In 1964 Indiana was commissioned to do a painting for a new museum located in a former church. He created a painting bearing the words Love Is God (1964). As he refined the theme, the stenciled word "love" on his paintings clearly referred to the nonphysical: "The LOVE Iam talking about is spiritual." In 1966 Indiana exhibited a series of "love" paintings, including what proved to be a definitive version. This was a seventy-two-inch-square painting with the four red block letters completely filling the canvas against a blue and green background. Each letter filled a quarter of the picture, the L and a tilted O in the top two quadrants, the V and E in the bottom two quadrants.

The image had an unintended, immediate social impact, particularly among young people, who were already radicalized by the civil rights and free speech movements then erupting on college campuses. Although Indiana's message was intended to be metaphysical, the adoption of the image by the youth movement quickly changed the public's perception of it. The LOVE image was soon appearing on hippies' clothing and body paintings. Love-ins, love beads, love children, and so forth were endemic in the late 1960s, and Indiana's LOVE painting was co-opted as a countercultural, erotic icon.

Although Indiana pursued other themes in the late 1960s, he continued to produce more LOVE images. In addition to painting variations of the image, Indiana created, with Herbert Feuerlicht, sculptured versions of carved aluminum, ranging from twelve inches to twelve feet in height and up to three tons in weight. He also authorized the manufacture of the image on rings and silk screens. Since Indiana held no copyright to the image, pirated versions appeared everywhere. Paperweights, coffee cups, and posters bearing the LOVE image inundated the country, but Indiana received no remuneration for these products. Even when the U.S. Postal Service issued a LOVE stamp in 1973 that sold 330 million copies, Indiana received only a token $1,000 designer fee.

The appearance of the LOVE image marked the major turning point in Indiana's career, as museums and collectors stopped pursuing his new work. Some in the art world resented the identification of LOVE with the youth culture. To others, the image confirmed the supposition that Indiana was a graphic designer rather than a fine arts painter. For whatever reason, Indiana's popularity faded. In 1978 he left New York City and moved to Vinalhaven, Maine, an island in Penobscot Bay, where he has resided ever since. Although he continues to receive some important commissions, he is no longer a force in the art world.

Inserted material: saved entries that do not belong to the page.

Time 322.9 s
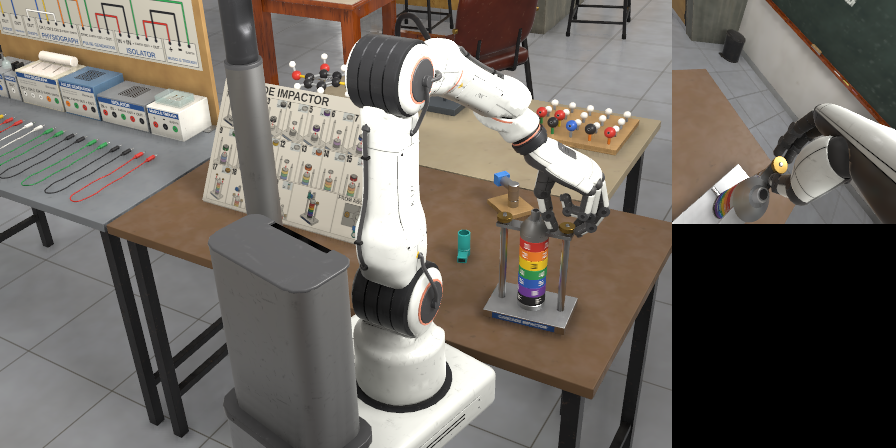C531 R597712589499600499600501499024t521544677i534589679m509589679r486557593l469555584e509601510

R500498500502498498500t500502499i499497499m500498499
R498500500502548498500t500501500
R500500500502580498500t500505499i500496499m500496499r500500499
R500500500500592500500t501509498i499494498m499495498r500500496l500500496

Nevertheless, in the early and mid-1960s Indiana was such a force. Never had an artist so successfully merged words and color, numbers and form into works of art. In the process he gave great impetus to the pop art movement, and his LOVE image became the left-wing icon of the 1960s and early 1970s, along with the peace symbol.

Indiana has written several versions of an "autochronology," two of which appear in exhibition catalogs: John W. McCoubrey, Robert Indiana (1968), and Donald B. Goodall, Robert Indiana (1977), which also contains an interview with the artist. An excellent monograph is Susan Elizabeth Ryan, Robert Indiana: Figures of Speech (2000). Biographical information is also in Nicola and Elena Calas, Icons and Images of the Sixties (1971); and Carl Weinhardt, Robert Indiana (1990). See also Barbaralee Diamonstein, Inside New York's Art World (1979): 151–166; and "Indiana on Indiana," Indianapolis Monthly (Apr. 2002): 122–127. There is an exhaustive four-part interview with Richard Baker in Smithsonian Archives of American Art/Oral History Interview with Robert Indiana (1963).